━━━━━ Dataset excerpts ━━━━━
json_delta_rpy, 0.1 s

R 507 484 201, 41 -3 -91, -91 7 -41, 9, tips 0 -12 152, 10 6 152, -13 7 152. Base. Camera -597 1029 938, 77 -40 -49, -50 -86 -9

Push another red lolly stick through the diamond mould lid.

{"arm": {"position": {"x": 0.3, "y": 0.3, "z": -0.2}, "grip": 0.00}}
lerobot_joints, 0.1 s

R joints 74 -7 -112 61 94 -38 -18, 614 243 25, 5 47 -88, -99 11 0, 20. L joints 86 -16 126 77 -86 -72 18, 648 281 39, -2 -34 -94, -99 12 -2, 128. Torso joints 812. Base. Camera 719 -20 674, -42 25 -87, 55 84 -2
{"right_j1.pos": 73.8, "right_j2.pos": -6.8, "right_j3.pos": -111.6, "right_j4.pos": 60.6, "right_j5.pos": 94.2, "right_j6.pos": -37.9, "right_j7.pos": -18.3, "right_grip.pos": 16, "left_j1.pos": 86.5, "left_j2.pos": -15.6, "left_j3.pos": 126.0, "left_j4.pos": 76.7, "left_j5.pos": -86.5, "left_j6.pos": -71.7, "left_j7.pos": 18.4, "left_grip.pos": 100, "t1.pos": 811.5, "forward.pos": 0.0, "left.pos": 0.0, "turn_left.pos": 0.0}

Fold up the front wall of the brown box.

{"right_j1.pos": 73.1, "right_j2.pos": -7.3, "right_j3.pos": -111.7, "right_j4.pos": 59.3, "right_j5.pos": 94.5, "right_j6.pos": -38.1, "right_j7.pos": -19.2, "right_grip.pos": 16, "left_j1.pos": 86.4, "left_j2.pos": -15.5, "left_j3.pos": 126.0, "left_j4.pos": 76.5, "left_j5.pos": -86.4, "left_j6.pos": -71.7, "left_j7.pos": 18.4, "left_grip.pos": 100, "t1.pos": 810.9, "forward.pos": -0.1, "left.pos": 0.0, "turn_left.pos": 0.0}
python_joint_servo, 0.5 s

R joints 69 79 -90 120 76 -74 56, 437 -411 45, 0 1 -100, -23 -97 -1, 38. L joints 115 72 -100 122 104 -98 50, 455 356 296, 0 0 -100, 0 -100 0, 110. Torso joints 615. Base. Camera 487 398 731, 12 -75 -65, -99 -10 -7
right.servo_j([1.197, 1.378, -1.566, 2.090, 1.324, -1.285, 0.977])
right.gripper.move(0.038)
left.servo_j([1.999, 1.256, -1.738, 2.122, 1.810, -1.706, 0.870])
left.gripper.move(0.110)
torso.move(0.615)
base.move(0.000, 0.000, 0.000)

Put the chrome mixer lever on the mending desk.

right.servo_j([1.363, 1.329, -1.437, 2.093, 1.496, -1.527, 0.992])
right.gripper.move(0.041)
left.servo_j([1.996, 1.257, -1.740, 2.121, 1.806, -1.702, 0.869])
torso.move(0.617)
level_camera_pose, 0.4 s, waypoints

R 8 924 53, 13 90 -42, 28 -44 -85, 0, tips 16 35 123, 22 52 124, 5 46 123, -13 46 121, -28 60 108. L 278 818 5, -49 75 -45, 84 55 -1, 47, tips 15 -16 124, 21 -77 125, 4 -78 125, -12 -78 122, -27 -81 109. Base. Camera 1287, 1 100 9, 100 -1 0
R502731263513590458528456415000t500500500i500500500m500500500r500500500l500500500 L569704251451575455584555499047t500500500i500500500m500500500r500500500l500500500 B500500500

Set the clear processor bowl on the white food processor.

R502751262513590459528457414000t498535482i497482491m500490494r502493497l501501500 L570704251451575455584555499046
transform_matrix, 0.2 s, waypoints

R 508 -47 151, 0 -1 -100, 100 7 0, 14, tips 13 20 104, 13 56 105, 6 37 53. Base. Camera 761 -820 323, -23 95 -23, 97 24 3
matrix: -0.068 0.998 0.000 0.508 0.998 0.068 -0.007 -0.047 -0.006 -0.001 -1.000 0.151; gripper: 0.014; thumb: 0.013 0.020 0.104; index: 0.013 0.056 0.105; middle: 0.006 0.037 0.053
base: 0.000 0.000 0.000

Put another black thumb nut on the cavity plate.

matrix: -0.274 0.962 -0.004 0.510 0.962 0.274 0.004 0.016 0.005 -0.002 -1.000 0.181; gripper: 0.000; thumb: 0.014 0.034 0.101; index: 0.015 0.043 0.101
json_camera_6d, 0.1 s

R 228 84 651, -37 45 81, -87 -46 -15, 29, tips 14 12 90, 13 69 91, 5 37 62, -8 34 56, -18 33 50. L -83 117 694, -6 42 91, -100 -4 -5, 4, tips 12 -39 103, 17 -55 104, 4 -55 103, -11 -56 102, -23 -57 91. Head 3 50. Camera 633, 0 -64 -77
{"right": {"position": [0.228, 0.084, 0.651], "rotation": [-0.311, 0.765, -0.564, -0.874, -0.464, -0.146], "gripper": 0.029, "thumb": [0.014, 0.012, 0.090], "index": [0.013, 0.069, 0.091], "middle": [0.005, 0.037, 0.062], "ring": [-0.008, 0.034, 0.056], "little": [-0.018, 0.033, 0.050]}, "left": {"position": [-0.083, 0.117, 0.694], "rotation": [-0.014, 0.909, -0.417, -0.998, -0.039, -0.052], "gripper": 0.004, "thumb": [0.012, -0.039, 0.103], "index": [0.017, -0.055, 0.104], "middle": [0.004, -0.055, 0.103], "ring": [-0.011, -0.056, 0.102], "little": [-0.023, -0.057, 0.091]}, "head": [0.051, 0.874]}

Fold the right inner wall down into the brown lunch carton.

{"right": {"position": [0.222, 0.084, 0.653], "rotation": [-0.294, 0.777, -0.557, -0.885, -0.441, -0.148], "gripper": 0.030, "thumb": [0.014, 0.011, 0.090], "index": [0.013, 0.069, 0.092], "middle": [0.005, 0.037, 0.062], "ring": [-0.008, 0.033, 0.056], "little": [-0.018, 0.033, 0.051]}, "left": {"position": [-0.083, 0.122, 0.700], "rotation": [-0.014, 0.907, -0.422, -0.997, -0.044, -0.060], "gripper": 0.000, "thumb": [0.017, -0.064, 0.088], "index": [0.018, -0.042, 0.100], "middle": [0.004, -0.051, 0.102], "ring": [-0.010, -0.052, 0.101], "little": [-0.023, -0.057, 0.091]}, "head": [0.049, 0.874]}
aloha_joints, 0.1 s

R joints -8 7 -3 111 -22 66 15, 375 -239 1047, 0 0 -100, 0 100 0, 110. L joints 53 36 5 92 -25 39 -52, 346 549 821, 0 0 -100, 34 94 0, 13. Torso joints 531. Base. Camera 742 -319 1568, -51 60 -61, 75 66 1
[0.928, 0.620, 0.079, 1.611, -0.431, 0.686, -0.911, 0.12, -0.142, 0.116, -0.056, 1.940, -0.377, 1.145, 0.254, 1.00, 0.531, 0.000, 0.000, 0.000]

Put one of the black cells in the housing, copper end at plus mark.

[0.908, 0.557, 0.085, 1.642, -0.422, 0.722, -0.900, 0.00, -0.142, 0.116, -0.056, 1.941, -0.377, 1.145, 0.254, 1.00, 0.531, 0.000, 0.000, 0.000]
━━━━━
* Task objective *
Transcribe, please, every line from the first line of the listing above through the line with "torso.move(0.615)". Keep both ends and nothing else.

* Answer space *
json_delta_rpy, 0.1 s

R 507 484 201, 41 -3 -91, -91 7 -41, 9, tips 0 -12 152, 10 6 152, -13 7 152. Base. Camera -597 1029 938, 77 -40 -49, -50 -86 -9

Push another red lolly stick through the diamond mould lid.

{"arm": {"position": {"x": 0.3, "y": 0.3, "z": -0.2}, "grip": 0.00}}
lerobot_joints, 0.1 s

R joints 74 -7 -112 61 94 -38 -18, 614 243 25, 5 47 -88, -99 11 0, 20. L joints 86 -16 126 77 -86 -72 18, 648 281 39, -2 -34 -94, -99 12 -2, 128. Torso joints 812. Base. Camera 719 -20 674, -42 25 -87, 55 84 -2
{"right_j1.pos": 73.8, "right_j2.pos": -6.8, "right_j3.pos": -111.6, "right_j4.pos": 60.6, "right_j5.pos": 94.2, "right_j6.pos": -37.9, "right_j7.pos": -18.3, "right_grip.pos": 16, "left_j1.pos": 86.5, "left_j2.pos": -15.6, "left_j3.pos": 126.0, "left_j4.pos": 76.7, "left_j5.pos": -86.5, "left_j6.pos": -71.7, "left_j7.pos": 18.4, "left_grip.pos": 100, "t1.pos": 811.5, "forward.pos": 0.0, "left.pos": 0.0, "turn_left.pos": 0.0}

Fold up the front wall of the brown box.

{"right_j1.pos": 73.1, "right_j2.pos": -7.3, "right_j3.pos": -111.7, "right_j4.pos": 59.3, "right_j5.pos": 94.5, "right_j6.pos": -38.1, "right_j7.pos": -19.2, "right_grip.pos": 16, "left_j1.pos": 86.4, "left_j2.pos": -15.5, "left_j3.pos": 126.0, "left_j4.pos": 76.5, "left_j5.pos": -86.4, "left_j6.pos": -71.7, "left_j7.pos": 18.4, "left_grip.pos": 100, "t1.pos": 810.9, "forward.pos": -0.1, "left.pos": 0.0, "turn_left.pos": 0.0}
python_joint_servo, 0.5 s

R joints 69 79 -90 120 76 -74 56, 437 -411 45, 0 1 -100, -23 -97 -1, 38. L joints 115 72 -100 122 104 -98 50, 455 356 296, 0 0 -100, 0 -100 0, 110. Torso joints 615. Base. Camera 487 398 731, 12 -75 -65, -99 -10 -7
right.servo_j([1.197, 1.378, -1.566, 2.090, 1.324, -1.285, 0.977])
right.gripper.move(0.038)
left.servo_j([1.999, 1.256, -1.738, 2.122, 1.810, -1.706, 0.870])
left.gripper.move(0.110)
torso.move(0.615)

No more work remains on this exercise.